ナオミ・クラインは、自由至上主義がアルゼンチンをダメにしたと主張する本『ショック・ドクトリン』を書きました6。彼女は、自由至上主義の改革は社会的不平等や暴力を招き、国民の意思に反して強制的に実施されたと批判しました6。しかし、アルゼンチンでは、自由至上主義への支持は完全に消えたわけではありません。2023年8月に行われた大統領選挙の予備選では、独立系で極右のリバタリアン(自由至上主義)経済学者であるハビエル・ミレイ氏が予想外にトップに躍り出ました7。彼は、アルゼンチン版トランプとも呼ばれており、国家の介入や規制を最小化することを提唱しています8

アルゼンチンで自由至上主義が流行っている理由は一概には言えませんが、おそらく以下のような要因が考えられます。

  • アルゼンチンでは歴史的に政治的不安定さや腐敗が深刻であり、国家への不信感が強いため、国家の役割を限定することに魅力を感じる人々が多いかもしれません。

  • アルゼンチンでは経済危機やインフレーションが繰り返されており、通貨ペソの価値が急落しています。そのため、通貨安定化やインフレ抑制を重視する人々が多く、自由至上主義の経済政策に期待を寄せるかもしれません。

  • アルゼンチンでは経済成長が低迷しており、貧困や格差が拡大しています。そのため、経済活性化や所得向上を求める人々が多く、自由至上主義の市場原理に希望を見いだすかもしれません。

  • アルゼンチンでは新型コロナウイルスの感染拡大により、厳しいロックダウンや規制が行われています。そのため、個人の自由や権利を守りたいと思う人々が多く、自由至上主義の思想に共感するかもしれません。

以上のように、アルゼンチンで自由至上主義が流行っているのは、現状に不満や不安を抱える人々が多いからだと言えるかもしれません。

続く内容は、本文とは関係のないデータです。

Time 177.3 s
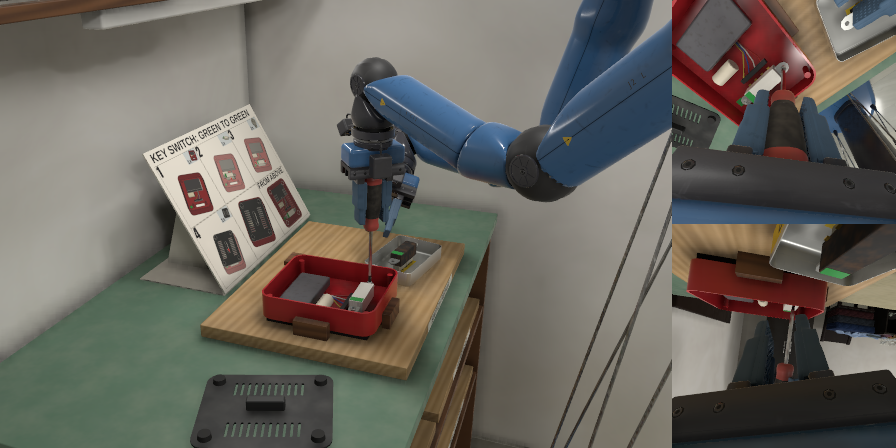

しかし、自由至上主義は必ずしもアルゼンチンの経済や社会の問題を解決する魔法の杖ではありません。過去の経験からもわかるように、自由至上主義の改革はしばしば不安定さや不平等さを招き、国民の幸福度を低下させる可能性があります。そのため、自由至上主義に盲目的に従うのではなく、アルゼンチンの実情に合わせたバランスの取れた政策を探ることが重要だと思います。